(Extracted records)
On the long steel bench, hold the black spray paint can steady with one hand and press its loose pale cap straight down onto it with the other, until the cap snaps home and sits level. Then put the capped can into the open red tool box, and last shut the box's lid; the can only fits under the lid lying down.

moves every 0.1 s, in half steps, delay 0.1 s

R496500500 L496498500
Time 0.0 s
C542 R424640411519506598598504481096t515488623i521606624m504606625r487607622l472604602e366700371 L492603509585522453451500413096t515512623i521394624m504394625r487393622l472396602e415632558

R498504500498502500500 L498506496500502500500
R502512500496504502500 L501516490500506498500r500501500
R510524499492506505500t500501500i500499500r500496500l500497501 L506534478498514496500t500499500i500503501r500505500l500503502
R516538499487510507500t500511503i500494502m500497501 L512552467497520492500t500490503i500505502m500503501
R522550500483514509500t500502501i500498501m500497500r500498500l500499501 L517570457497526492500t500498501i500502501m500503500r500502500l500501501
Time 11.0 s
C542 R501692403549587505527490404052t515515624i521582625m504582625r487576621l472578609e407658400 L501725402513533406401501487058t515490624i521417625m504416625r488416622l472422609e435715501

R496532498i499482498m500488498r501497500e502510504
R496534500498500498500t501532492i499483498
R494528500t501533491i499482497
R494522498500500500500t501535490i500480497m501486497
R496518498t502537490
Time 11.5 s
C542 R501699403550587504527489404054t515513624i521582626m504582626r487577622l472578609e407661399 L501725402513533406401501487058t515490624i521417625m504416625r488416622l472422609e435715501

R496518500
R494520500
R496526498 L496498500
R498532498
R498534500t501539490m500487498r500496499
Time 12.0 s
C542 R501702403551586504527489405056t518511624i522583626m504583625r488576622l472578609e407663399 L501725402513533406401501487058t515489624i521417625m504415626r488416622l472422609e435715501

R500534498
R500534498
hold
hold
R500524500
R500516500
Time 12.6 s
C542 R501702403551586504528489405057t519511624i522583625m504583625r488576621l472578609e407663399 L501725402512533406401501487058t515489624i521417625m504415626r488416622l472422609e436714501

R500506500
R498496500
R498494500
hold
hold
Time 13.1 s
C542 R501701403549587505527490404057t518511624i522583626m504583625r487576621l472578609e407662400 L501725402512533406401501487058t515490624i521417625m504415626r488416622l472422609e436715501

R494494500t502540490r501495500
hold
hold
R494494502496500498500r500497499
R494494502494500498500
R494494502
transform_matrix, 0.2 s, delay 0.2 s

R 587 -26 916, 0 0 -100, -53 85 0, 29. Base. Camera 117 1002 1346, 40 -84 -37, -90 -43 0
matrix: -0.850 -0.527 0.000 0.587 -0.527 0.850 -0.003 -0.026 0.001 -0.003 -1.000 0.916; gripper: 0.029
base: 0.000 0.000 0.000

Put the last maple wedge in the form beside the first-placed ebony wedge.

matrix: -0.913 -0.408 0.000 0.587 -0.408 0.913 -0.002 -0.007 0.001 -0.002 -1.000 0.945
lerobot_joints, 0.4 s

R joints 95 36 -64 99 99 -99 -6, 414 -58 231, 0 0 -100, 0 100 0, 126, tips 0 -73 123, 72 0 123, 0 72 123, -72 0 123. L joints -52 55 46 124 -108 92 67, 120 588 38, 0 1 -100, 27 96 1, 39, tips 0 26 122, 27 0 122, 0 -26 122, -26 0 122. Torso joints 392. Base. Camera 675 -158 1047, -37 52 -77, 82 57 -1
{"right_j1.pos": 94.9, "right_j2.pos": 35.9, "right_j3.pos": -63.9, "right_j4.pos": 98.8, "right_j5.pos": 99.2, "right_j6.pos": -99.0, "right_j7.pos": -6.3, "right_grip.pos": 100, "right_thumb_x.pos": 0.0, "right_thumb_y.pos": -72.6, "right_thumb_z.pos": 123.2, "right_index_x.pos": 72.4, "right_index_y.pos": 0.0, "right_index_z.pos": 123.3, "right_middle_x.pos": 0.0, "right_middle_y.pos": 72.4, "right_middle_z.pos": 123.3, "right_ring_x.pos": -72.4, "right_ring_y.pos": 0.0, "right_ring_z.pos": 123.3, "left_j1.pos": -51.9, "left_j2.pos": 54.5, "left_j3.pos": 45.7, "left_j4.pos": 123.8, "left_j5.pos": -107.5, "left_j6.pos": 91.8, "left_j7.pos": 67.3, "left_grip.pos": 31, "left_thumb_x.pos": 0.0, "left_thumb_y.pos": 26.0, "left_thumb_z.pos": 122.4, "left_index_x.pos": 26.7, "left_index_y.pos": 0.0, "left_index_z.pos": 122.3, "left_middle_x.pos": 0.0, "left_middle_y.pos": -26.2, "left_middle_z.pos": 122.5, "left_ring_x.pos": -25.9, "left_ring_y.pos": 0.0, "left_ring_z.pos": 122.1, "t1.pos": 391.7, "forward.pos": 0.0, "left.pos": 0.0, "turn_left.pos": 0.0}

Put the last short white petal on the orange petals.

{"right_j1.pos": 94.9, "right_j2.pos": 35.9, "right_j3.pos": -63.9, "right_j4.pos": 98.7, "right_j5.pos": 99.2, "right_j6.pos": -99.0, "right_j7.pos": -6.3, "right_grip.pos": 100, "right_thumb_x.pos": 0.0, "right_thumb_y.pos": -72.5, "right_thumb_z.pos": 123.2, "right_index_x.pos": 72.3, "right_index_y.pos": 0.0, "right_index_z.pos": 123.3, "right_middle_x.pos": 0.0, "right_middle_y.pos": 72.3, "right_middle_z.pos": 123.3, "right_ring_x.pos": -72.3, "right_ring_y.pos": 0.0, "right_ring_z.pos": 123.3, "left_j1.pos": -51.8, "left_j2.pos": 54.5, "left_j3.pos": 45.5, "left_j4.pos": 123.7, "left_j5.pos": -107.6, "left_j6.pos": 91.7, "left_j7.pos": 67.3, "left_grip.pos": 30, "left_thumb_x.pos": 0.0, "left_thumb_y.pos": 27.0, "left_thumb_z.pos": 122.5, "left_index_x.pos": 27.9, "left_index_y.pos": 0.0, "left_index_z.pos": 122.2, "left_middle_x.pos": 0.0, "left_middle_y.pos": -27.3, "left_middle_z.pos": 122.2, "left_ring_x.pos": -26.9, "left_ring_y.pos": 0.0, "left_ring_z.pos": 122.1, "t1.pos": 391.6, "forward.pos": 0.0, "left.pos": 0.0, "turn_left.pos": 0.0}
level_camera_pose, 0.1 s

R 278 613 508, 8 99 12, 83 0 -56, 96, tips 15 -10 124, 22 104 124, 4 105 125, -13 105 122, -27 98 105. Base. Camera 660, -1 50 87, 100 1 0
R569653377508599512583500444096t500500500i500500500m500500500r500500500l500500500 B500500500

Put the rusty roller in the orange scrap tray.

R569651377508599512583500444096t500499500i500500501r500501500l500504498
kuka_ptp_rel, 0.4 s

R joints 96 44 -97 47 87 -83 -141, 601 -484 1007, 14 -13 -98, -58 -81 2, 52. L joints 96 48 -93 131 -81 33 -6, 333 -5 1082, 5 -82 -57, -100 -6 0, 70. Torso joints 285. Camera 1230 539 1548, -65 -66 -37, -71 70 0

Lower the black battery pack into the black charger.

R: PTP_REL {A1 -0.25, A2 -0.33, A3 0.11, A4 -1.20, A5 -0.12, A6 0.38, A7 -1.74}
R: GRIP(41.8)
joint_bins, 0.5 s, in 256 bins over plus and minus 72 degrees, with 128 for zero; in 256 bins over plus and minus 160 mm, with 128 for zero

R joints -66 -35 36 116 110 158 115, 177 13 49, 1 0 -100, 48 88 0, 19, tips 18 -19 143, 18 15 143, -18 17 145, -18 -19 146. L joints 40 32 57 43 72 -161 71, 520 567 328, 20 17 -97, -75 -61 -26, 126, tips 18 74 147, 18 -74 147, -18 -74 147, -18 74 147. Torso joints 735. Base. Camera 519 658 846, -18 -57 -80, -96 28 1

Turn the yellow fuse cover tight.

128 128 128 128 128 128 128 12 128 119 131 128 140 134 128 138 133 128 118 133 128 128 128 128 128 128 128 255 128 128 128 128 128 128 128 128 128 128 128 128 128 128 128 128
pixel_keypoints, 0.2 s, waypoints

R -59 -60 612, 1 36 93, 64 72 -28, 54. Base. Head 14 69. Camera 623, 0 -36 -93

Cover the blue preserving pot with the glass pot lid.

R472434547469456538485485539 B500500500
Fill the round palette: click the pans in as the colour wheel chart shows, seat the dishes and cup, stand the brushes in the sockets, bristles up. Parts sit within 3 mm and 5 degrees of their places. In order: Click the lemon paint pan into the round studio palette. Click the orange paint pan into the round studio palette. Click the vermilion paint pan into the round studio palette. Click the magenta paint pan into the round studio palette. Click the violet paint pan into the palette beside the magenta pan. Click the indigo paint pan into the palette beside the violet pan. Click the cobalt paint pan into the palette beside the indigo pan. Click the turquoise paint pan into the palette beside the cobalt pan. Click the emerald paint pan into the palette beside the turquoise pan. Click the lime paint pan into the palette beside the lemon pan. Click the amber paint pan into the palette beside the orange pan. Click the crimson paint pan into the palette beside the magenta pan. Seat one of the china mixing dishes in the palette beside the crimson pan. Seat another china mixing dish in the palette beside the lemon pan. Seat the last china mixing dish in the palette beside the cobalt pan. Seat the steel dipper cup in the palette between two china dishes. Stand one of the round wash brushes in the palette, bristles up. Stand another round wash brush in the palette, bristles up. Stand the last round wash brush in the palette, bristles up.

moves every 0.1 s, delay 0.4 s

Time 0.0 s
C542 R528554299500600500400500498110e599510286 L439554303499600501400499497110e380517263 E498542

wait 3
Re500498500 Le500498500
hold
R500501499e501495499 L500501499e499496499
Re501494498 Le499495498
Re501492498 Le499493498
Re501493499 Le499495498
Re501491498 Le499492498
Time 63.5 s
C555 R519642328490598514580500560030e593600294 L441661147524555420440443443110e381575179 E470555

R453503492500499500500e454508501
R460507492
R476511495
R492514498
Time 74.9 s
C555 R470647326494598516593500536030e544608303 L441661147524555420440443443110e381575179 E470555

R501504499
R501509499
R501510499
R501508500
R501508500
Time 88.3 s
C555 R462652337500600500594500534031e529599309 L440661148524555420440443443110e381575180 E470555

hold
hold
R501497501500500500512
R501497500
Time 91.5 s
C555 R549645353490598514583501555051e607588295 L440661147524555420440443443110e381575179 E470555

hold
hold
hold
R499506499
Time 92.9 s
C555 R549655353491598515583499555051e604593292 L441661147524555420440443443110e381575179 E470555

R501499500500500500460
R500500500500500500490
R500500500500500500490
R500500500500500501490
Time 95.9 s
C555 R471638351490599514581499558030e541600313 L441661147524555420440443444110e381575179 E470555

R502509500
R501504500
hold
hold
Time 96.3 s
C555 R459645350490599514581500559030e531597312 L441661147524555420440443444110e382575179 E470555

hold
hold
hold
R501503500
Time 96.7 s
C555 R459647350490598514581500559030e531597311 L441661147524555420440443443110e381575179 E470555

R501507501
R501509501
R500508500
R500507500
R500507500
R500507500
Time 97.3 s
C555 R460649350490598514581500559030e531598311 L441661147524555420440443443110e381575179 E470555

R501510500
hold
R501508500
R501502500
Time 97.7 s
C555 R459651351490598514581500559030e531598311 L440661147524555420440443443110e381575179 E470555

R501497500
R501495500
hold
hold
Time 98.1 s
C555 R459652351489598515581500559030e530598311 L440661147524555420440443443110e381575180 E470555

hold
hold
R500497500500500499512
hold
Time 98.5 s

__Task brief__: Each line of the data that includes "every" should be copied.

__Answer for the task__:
moves every 0.1 s, in half steps, delay 0.1 s
moves every 0.1 s, delay 0.4 s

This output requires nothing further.